Nous sommes en été 1914, à l’heure où les hommes sont mobilisés pour partir combattre l’ennemi. À l’abbaye-orphelinat de Valencourt (village imaginaire), en Picardie, l’instituteur doit laisser ses petits protégés. Il préfère leur dire qu’il part en vacances, pensant être là à la rentrée de septembre.
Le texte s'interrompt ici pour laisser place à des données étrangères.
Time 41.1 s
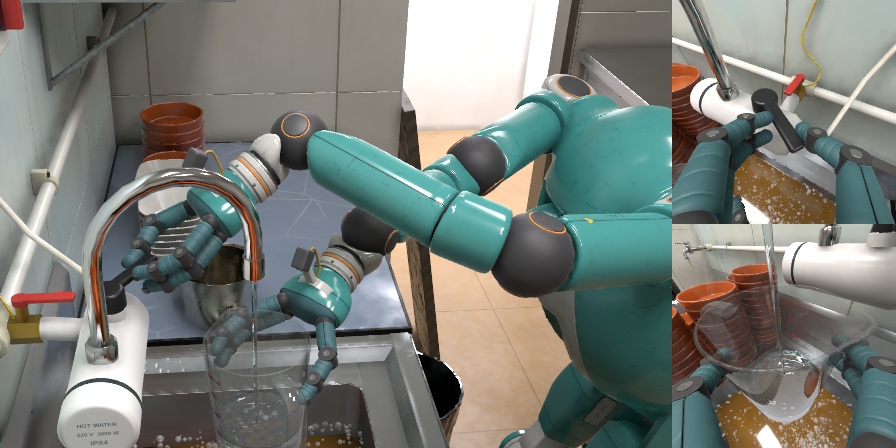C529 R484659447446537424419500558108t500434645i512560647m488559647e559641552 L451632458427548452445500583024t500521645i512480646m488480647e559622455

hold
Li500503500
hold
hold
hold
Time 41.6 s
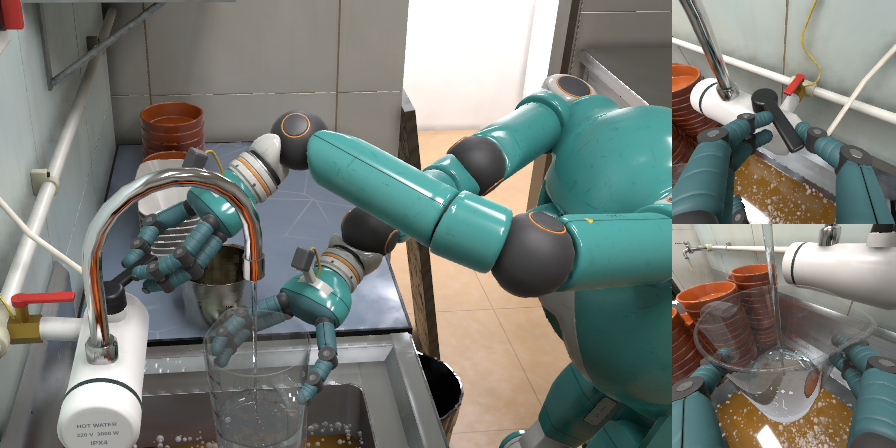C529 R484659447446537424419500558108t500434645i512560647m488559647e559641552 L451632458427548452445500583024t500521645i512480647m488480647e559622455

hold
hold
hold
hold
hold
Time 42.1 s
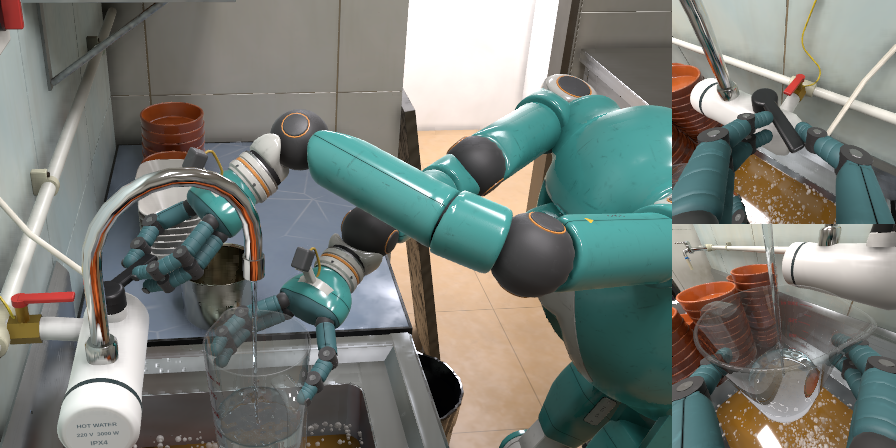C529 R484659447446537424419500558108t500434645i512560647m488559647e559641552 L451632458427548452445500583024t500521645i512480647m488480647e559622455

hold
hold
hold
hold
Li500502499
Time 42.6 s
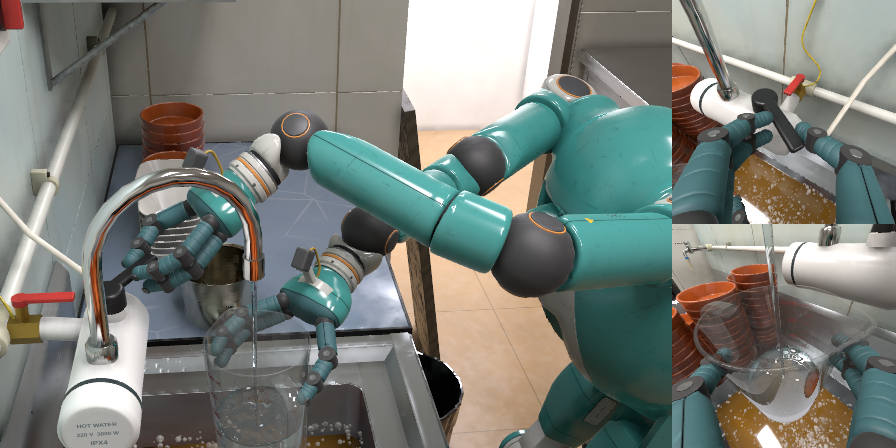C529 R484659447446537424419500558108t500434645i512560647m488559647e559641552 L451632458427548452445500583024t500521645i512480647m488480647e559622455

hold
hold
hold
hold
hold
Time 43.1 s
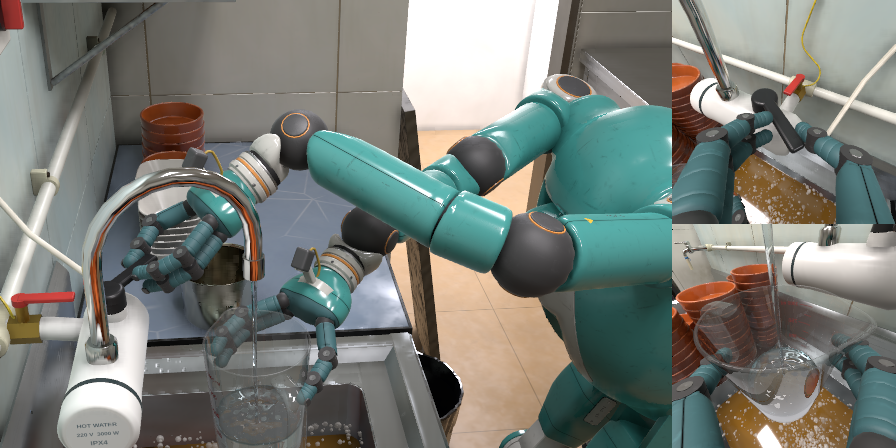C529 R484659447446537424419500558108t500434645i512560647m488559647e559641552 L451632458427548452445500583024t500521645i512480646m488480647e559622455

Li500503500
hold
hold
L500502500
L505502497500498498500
Quatre enfants, les Lulus, appelés ainsi car leurs prénoms commencent tous par la syllabe « lu », passent leur temps à désobéir et à faire le mur. Mal leur en a pris car lorsque l’abbaye est évacuée, de même que tout le village, ils sont dans la forêt sans savoir ce qui se trame. Ils vont ainsi se retrouver seuls, à errer pour survivre…

J’ai aimé cette BD qui, à travers le regard d’enfants, retranscrit l’atmosphère de l’époque. Les dessins sont minutieux, détaillés, les couleurs claires. On prend vraiment du plaisir à lire les vignettes et à avoir de l’empathie pour ces quatre galopins, notamment à l’approche de l’hiver…

Je vous laisse, le prochain tome m’appelle !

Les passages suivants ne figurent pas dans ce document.